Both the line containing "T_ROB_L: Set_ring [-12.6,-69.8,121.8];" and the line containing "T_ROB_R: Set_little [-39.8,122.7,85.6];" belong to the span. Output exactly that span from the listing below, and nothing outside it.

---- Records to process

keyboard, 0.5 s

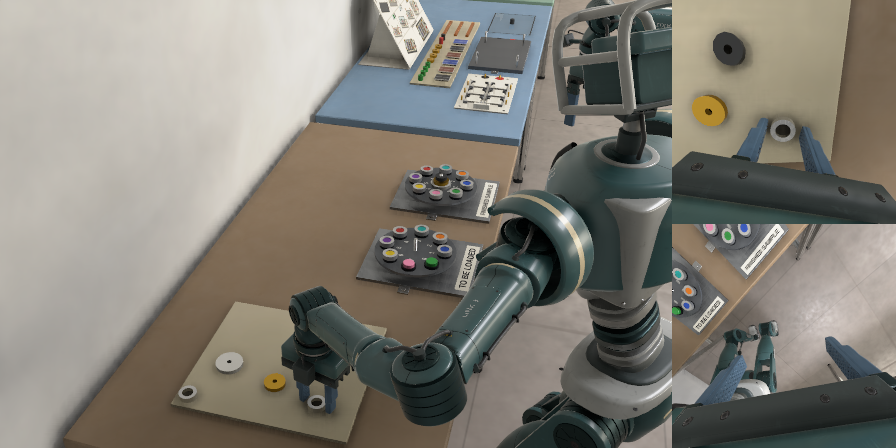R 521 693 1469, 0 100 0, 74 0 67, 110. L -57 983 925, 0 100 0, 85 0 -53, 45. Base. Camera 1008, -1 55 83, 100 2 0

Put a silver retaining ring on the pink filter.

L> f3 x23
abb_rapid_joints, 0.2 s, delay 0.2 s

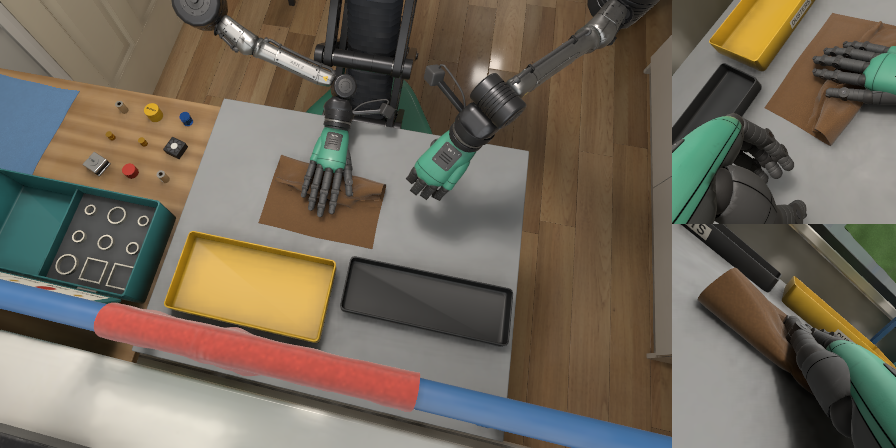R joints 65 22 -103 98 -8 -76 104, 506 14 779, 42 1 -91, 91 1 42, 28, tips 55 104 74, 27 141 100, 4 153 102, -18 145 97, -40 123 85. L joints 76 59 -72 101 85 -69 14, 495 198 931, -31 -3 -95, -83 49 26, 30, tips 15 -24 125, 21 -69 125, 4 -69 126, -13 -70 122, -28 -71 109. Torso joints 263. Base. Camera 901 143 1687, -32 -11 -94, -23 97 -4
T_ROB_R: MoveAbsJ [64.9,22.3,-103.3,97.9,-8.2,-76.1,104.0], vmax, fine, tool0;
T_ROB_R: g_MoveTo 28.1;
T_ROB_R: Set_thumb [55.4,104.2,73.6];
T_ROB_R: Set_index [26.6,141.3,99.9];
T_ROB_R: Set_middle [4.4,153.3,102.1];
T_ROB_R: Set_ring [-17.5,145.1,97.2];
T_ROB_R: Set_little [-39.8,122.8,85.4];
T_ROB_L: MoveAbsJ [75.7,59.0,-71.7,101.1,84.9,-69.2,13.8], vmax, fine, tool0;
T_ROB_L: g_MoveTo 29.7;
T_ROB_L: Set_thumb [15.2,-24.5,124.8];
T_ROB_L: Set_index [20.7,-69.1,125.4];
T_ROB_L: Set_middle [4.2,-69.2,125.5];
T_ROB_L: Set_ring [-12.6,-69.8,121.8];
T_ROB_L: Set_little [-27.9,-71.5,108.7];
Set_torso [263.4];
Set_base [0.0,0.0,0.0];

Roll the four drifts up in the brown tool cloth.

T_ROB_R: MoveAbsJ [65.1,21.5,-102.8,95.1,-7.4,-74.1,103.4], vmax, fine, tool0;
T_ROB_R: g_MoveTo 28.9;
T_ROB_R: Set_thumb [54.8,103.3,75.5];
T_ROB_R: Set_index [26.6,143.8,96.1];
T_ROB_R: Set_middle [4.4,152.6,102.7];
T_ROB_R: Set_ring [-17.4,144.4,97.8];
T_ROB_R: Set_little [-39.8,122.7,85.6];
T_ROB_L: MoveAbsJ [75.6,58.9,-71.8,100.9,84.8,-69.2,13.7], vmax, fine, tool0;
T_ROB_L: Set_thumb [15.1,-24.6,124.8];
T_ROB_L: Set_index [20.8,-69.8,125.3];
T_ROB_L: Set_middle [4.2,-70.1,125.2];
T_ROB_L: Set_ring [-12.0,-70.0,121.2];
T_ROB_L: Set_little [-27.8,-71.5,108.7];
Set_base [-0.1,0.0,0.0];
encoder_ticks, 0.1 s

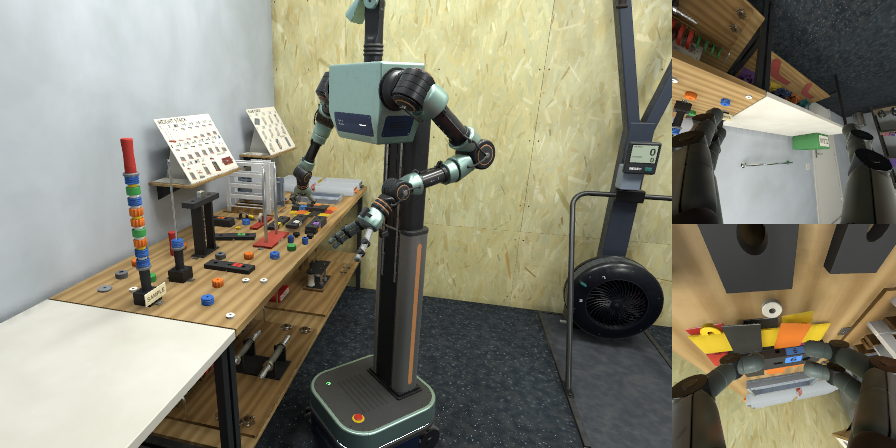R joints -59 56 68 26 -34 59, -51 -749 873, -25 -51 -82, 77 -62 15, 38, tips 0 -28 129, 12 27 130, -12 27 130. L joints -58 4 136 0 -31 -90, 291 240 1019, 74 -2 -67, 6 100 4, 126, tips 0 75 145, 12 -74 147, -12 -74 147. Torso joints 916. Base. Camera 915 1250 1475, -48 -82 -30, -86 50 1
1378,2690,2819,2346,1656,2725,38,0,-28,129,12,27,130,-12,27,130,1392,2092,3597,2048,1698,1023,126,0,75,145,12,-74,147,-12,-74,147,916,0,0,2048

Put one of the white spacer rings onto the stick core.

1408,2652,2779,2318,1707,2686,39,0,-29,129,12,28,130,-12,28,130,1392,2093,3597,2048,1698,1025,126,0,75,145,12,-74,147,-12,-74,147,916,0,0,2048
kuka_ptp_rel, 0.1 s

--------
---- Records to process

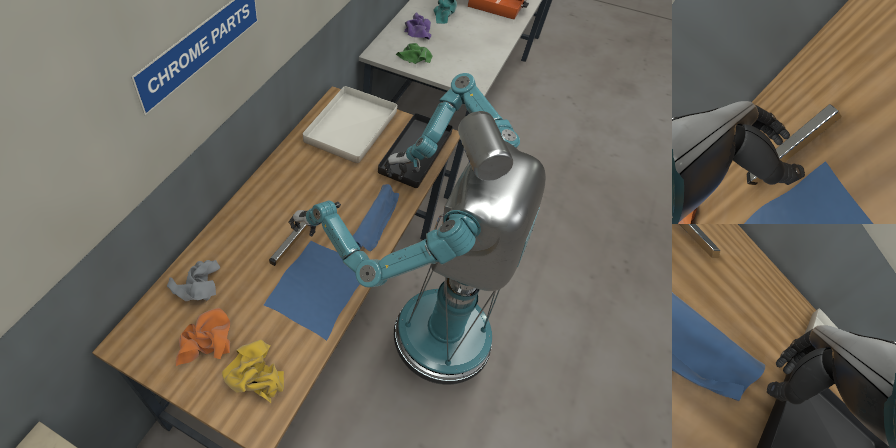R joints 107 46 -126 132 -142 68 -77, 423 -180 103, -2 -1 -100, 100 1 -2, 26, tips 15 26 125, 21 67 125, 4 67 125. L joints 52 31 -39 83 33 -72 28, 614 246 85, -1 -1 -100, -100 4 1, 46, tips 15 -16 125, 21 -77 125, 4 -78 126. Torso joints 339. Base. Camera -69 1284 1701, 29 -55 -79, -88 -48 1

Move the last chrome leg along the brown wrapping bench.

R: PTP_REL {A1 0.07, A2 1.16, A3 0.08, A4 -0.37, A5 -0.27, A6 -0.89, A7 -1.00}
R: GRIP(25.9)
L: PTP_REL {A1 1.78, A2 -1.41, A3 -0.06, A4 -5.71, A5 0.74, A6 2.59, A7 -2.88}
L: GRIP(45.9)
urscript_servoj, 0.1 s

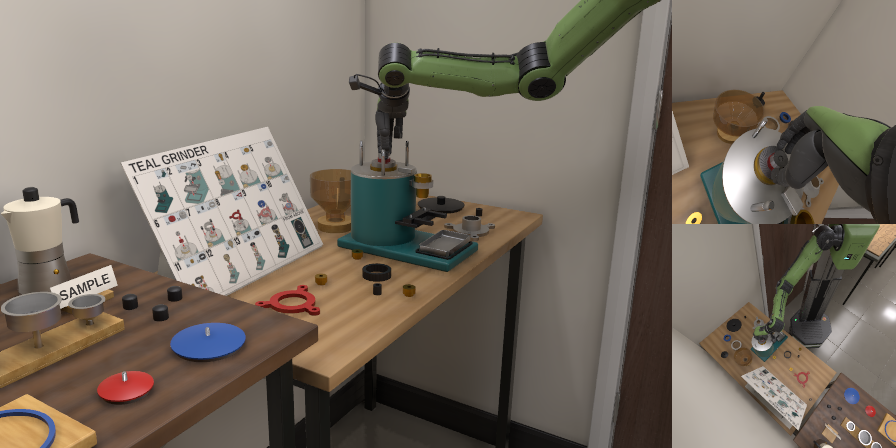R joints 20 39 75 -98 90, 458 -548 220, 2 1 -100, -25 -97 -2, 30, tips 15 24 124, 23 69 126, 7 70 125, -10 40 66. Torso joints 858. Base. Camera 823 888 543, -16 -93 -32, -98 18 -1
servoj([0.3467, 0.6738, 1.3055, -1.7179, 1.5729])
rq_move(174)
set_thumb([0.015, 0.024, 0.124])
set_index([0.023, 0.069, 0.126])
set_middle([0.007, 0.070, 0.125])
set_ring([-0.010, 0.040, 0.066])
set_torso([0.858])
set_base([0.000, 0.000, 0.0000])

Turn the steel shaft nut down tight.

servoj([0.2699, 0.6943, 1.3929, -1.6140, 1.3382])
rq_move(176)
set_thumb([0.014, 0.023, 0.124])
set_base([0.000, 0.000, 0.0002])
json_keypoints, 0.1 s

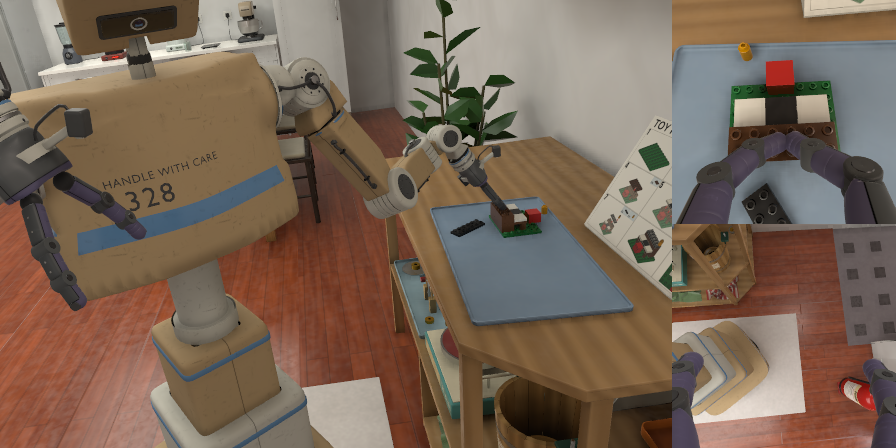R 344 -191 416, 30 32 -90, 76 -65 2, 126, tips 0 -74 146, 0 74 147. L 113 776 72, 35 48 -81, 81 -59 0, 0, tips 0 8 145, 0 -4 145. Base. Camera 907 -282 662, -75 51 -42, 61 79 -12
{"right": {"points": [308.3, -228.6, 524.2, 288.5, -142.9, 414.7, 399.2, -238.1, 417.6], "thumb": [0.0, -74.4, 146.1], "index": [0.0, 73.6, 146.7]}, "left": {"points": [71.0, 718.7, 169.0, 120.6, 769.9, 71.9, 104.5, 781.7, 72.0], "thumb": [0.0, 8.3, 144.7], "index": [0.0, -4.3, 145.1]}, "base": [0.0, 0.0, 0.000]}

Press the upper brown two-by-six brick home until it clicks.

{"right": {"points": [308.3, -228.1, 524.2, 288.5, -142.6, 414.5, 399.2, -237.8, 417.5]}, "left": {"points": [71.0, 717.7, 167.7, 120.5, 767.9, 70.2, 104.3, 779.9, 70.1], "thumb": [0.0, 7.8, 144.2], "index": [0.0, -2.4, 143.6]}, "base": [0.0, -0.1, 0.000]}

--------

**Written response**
T_ROB_L: Set_ring [-12.6,-69.8,121.8];
T_ROB_L: Set_little [-27.9,-71.5,108.7];
Set_torso [263.4];
Set_base [0.0,0.0,0.0];

Roll the four drifts up in the brown tool cloth.

T_ROB_R: MoveAbsJ [65.1,21.5,-102.8,95.1,-7.4,-74.1,103.4], vmax, fine, tool0;
T_ROB_R: g_MoveTo 28.9;
T_ROB_R: Set_thumb [54.8,103.3,75.5];
T_ROB_R: Set_index [26.6,143.8,96.1];
T_ROB_R: Set_middle [4.4,152.6,102.7];
T_ROB_R: Set_ring [-17.4,144.4,97.8];
T_ROB_R: Set_little [-39.8,122.7,85.6];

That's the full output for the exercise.